Il mondo progressista sarà pronto? Nel mondo progressista e democratico c'è un fermento. C'è coscienza che occorre una mobilitazione diversa dal passato. Sono già emersi appelli e iniziative positive che stanno scuotendo l'opinione pubblica e che sollevano l'allarme rispetto ad un ritorno indietro. Anche nella delegazione del Pd al Parlamento europeo c'è stata una discussione unitaria e impegnata. Nel corso di questa legislatura come parlamentari europei si è lottato bene e si sono ottenuti importanti risultati. Faccio solo l'esempio degli spazi conquistati sugli investimenti e sulla flessibilità. Parole negli anni passati impronunciabili. Ma è un lavoro che dovrà continuare. L'Europa di oggi ha tradito molte aspettative che erano alla base del suo progetto. E va riformata anche sul piano istituzionale e democratico. Occorre eleggere direttamente il presidente della Commissione, dare centralità al Parlamento, superare il metodo intergovernativo che produce veti e lentezze. I popoli devono sentire l'Europa come cosa loro e non in un corpo estraneo che decide con meccanismi oscuri e lontani.
Il Pd si farà trovare pronto? Spero che i tre candidati che andranno alle primarie: Zingaretti, Martina e Giachetti possano convergere su una piattaforma comune sull'Europa. Sarebbe un grande segnale di unità del Pd su una questione fondamentale per il nostro futuro. E l'ultimo pezzo della nostra campagna congressuale si può trasformare, oltre che in una competizione su programmi diversi, in una iniziativa di massa di tutta le nostre forze per ottenere un grande risultato nel voto del 26 maggio.
Sul fronte italiano, come giudica l’iniziativa di Calenda? Calenda, come altri, ha positivamente mosso l'albero. Per quanto riguarda le scelte del Pd, spetterà al nuovo segretario valutare l'insieme dei contributi in campo e avanzare una proposta aperta e unitaria sulla base di un programma chiaro sul quale si verificheranno le alleanze possibili. Vanno rispettate le decisioni di migliaia di donne e uomini che si stanno impegnando in un confronto congressuale che in questi mesi ci ha fatto crescere. Francamente avverto l'inizio di un nuovo clima. Nel campo democratico il Pd rimane l'ultima ancora cui aggrapparsi per contrastare un governo per metà incompetente e per metà canaglia.
Il campo largo da Macron a Tsipras di cui si discuteva mesi fa è ormai archiviato?

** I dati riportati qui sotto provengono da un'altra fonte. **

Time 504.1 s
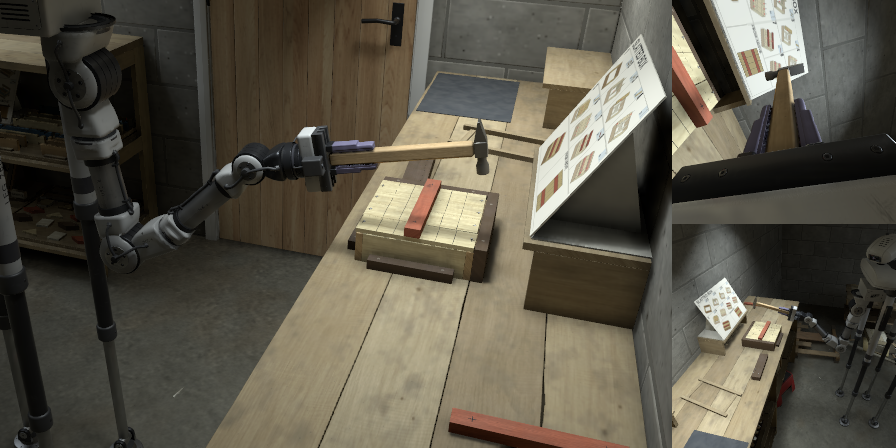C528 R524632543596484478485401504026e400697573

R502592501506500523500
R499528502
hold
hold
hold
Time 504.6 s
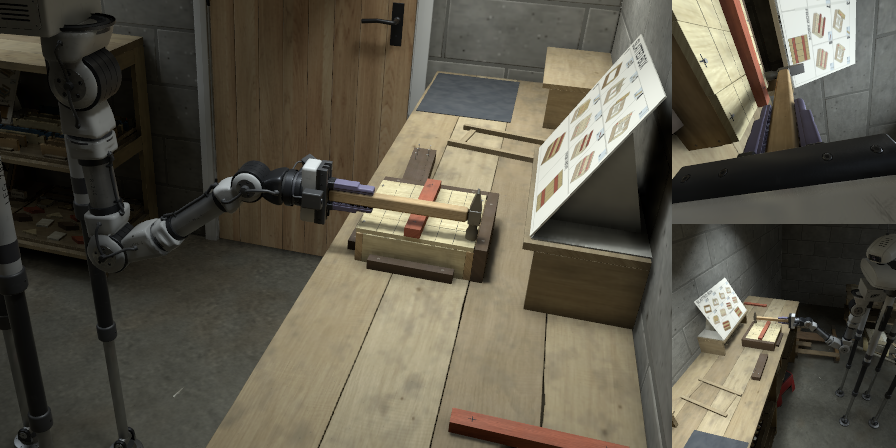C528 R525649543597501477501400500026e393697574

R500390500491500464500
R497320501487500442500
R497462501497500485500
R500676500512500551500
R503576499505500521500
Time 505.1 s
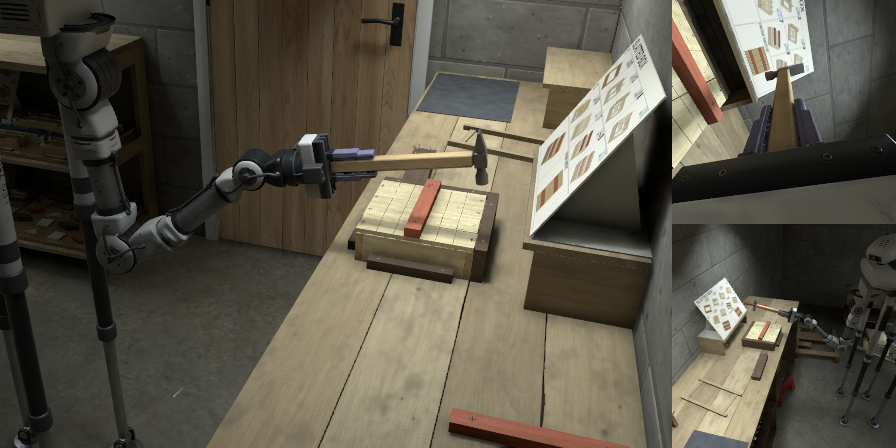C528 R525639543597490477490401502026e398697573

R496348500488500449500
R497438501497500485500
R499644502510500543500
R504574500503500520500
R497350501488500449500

La mia convinzione è che al di là delle liste che si presenteranno, il vero tema è che questo ampio fronte dovrà ritrovarsi unito nel Parlamento europeo per contrastare le forze populiste, nazionaliste e di destra. Il metodo elettorale è proporzionale; l’assetto con il quale si combatte deve essere, per questo, limpido nella proposta di ognuno ed evitare ammucchiate indistinte e generiche che sarebbero un grande regalo ai nostri avversari.

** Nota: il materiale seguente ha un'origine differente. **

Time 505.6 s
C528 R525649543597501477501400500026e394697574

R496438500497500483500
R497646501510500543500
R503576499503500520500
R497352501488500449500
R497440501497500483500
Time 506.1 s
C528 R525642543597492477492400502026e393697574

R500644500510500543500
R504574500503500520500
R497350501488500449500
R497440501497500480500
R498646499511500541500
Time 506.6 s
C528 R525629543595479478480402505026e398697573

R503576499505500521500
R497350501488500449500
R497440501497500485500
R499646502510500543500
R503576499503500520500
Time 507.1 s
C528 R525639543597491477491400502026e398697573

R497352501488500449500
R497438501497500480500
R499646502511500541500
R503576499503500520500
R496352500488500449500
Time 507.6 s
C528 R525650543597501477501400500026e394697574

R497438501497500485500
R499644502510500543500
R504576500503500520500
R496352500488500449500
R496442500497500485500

Considera rilevante il fatto di correre o meno con il simbolo Pd? Sono affezionato al simbolo del Pd. Ma se una proposta di cui il Pd è motore principale dovesse mobilitare un numero grande di associazioni, un pezzo significativo di società civile, di energie politiche e intellettuali, insomma un campo largo di sinistra e democratico e se tutto ciò richiedesse un logo più inclusivo rispetto a quello di un solo partito, non rinuncerei ad un profilo unitarioper difendere un nome, anche se a me tanto caro. Difenderei la cosa: l’ampiezza dei nostri confini a partire da un baricentro saldo che ci permetta di riparlare alle persone e di farci carico sia delle loro speranze che delle loro sofferenze.